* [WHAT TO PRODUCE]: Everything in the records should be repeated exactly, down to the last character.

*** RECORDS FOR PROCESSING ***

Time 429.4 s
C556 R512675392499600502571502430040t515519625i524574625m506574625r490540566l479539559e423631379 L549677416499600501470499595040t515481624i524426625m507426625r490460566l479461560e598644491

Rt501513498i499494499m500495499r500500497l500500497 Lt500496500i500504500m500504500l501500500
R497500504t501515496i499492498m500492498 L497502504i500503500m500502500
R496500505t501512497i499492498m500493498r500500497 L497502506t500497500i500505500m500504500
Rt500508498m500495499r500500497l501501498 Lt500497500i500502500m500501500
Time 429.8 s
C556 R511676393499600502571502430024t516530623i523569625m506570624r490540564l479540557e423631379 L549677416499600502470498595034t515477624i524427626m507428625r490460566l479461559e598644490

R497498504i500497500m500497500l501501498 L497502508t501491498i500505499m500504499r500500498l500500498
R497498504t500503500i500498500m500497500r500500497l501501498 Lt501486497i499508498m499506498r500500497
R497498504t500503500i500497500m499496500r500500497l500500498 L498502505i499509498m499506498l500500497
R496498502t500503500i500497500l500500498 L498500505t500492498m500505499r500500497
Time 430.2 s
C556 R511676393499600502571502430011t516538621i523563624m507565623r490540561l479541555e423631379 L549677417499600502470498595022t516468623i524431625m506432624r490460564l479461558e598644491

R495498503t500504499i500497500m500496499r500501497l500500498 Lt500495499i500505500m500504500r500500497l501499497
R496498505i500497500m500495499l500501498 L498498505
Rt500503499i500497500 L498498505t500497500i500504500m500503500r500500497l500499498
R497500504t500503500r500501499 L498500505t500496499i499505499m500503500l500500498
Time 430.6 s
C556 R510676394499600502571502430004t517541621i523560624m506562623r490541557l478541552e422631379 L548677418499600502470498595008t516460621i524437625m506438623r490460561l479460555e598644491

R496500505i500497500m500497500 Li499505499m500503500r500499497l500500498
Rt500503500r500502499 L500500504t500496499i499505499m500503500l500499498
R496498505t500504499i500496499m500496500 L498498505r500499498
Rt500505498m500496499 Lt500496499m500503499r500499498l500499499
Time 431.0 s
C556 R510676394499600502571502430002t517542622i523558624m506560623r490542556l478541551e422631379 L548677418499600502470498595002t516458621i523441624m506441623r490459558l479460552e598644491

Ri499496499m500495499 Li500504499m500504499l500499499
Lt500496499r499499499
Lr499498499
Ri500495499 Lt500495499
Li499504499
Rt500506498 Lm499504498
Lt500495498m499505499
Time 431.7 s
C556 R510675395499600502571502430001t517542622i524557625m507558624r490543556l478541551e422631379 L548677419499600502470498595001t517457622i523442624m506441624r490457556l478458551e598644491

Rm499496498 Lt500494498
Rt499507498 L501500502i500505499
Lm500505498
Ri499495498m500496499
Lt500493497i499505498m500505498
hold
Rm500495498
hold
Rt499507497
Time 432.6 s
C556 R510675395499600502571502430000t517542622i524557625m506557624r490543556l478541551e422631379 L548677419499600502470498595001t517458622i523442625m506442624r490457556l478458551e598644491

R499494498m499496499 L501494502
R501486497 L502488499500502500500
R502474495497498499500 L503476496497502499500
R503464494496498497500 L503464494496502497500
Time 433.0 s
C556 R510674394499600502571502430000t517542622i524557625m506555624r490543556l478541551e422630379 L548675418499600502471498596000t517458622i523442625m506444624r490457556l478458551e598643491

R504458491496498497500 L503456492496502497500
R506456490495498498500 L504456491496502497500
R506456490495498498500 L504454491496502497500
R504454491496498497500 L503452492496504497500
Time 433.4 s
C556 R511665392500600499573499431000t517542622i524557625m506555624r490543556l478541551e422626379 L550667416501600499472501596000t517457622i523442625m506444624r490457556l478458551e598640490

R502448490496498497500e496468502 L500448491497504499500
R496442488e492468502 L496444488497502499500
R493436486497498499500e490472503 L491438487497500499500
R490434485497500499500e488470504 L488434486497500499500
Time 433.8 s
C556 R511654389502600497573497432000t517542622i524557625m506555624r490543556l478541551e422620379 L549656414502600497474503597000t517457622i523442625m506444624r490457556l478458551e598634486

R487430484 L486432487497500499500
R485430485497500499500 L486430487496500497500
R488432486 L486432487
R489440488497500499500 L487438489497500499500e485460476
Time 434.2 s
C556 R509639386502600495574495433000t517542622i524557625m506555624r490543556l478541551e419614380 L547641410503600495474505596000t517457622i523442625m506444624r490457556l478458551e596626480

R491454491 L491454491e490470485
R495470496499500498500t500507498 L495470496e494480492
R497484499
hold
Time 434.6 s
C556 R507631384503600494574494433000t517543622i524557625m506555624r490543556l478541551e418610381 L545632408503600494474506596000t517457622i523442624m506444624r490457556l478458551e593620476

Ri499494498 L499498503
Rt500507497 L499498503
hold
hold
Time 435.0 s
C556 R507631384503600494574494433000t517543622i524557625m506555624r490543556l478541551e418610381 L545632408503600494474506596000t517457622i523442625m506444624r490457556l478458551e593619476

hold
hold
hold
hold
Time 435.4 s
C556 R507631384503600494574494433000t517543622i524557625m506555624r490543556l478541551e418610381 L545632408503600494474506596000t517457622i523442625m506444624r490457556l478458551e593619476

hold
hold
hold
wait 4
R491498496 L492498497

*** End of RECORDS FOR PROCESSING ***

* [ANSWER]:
Time 429.4 s
C556 R512675392499600502571502430040t515519625i524574625m506574625r490540566l479539559e423631379 L549677416499600501470499595040t515481624i524426625m507426625r490460566l479461560e598644491

Rt501513498i499494499m500495499r500500497l500500497 Lt500496500i500504500m500504500l501500500
R497500504t501515496i499492498m500492498 L497502504i500503500m500502500
R496500505t501512497i499492498m500493498r500500497 L497502506t500497500i500505500m500504500
Rt500508498m500495499r500500497l501501498 Lt500497500i500502500m500501500
Time 429.8 s
C556 R511676393499600502571502430024t516530623i523569625m506570624r490540564l479540557e423631379 L549677416499600502470498595034t515477624i524427626m507428625r490460566l479461559e598644490

R497498504i500497500m500497500l501501498 L497502508t501491498i500505499m500504499r500500498l500500498
R497498504t500503500i500498500m500497500r500500497l501501498 Lt501486497i499508498m499506498r500500497
R497498504t500503500i500497500m499496500r500500497l500500498 L498502505i499509498m499506498l500500497
R496498502t500503500i500497500l500500498 L498500505t500492498m500505499r500500497
Time 430.2 s
C556 R511676393499600502571502430011t516538621i523563624m507565623r490540561l479541555e423631379 L549677417499600502470498595022t516468623i524431625m506432624r490460564l479461558e598644491

R495498503t500504499i500497500m500496499r500501497l500500498 Lt500495499i500505500m500504500r500500497l501499497
R496498505i500497500m500495499l500501498 L498498505
Rt500503499i500497500 L498498505t500497500i500504500m500503500r500500497l500499498
R497500504t500503500r500501499 L498500505t500496499i499505499m500503500l500500498
Time 430.6 s
C556 R510676394499600502571502430004t517541621i523560624m506562623r490541557l478541552e422631379 L548677418499600502470498595008t516460621i524437625m506438623r490460561l479460555e598644491

R496500505i500497500m500497500 Li499505499m500503500r500499497l500500498
Rt500503500r500502499 L500500504t500496499i499505499m500503500l500499498
R496498505t500504499i500496499m500496500 L498498505r500499498
Rt500505498m500496499 Lt500496499m500503499r500499498l500499499
Time 431.0 s
C556 R510676394499600502571502430002t517542622i523558624m506560623r490542556l478541551e422631379 L548677418499600502470498595002t516458621i523441624m506441623r490459558l479460552e598644491

Ri499496499m500495499 Li500504499m500504499l500499499
Lt500496499r499499499
Lr499498499
Ri500495499 Lt500495499
Li499504499
Rt500506498 Lm499504498
Lt500495498m499505499
Time 431.7 s
C556 R510675395499600502571502430001t517542622i524557625m507558624r490543556l478541551e422631379 L548677419499600502470498595001t517457622i523442624m506441624r490457556l478458551e598644491

Rm499496498 Lt500494498
Rt499507498 L501500502i500505499
Lm500505498
Ri499495498m500496499
Lt500493497i499505498m500505498
hold
Rm500495498
hold
Rt499507497
Time 432.6 s
C556 R510675395499600502571502430000t517542622i524557625m506557624r490543556l478541551e422631379 L548677419499600502470498595001t517458622i523442625m506442624r490457556l478458551e598644491

R499494498m499496499 L501494502
R501486497 L502488499500502500500
R502474495497498499500 L503476496497502499500
R503464494496498497500 L503464494496502497500
Time 433.0 s
C556 R510674394499600502571502430000t517542622i524557625m506555624r490543556l478541551e422630379 L548675418499600502471498596000t517458622i523442625m506444624r490457556l478458551e598643491

R504458491496498497500 L503456492496502497500
R506456490495498498500 L504456491496502497500
R506456490495498498500 L504454491496502497500
R504454491496498497500 L503452492496504497500
Time 433.4 s
C556 R511665392500600499573499431000t517542622i524557625m506555624r490543556l478541551e422626379 L550667416501600499472501596000t517457622i523442625m506444624r490457556l478458551e598640490

R502448490496498497500e496468502 L500448491497504499500
R496442488e492468502 L496444488497502499500
R493436486497498499500e490472503 L491438487497500499500
R490434485497500499500e488470504 L488434486497500499500
Time 433.8 s
C556 R511654389502600497573497432000t517542622i524557625m506555624r490543556l478541551e422620379 L549656414502600497474503597000t517457622i523442625m506444624r490457556l478458551e598634486

R487430484 L486432487497500499500
R485430485497500499500 L486430487496500497500
R488432486 L486432487
R489440488497500499500 L487438489497500499500e485460476
Time 434.2 s
C556 R509639386502600495574495433000t517542622i524557625m506555624r490543556l478541551e419614380 L547641410503600495474505596000t517457622i523442625m506444624r490457556l478458551e596626480

R491454491 L491454491e490470485
R495470496499500498500t500507498 L495470496e494480492
R497484499
hold
Time 434.6 s
C556 R507631384503600494574494433000t517543622i524557625m506555624r490543556l478541551e418610381 L545632408503600494474506596000t517457622i523442624m506444624r490457556l478458551e593620476

Ri499494498 L499498503
Rt500507497 L499498503
hold
hold
Time 435.0 s
C556 R507631384503600494574494433000t517543622i524557625m506555624r490543556l478541551e418610381 L545632408503600494474506596000t517457622i523442625m506444624r490457556l478458551e593619476

hold
hold
hold
hold
Time 435.4 s
C556 R507631384503600494574494433000t517543622i524557625m506555624r490543556l478541551e418610381 L545632408503600494474506596000t517457622i523442625m506444624r490457556l478458551e593619476

hold
hold
hold
wait 4
R491498496 L492498497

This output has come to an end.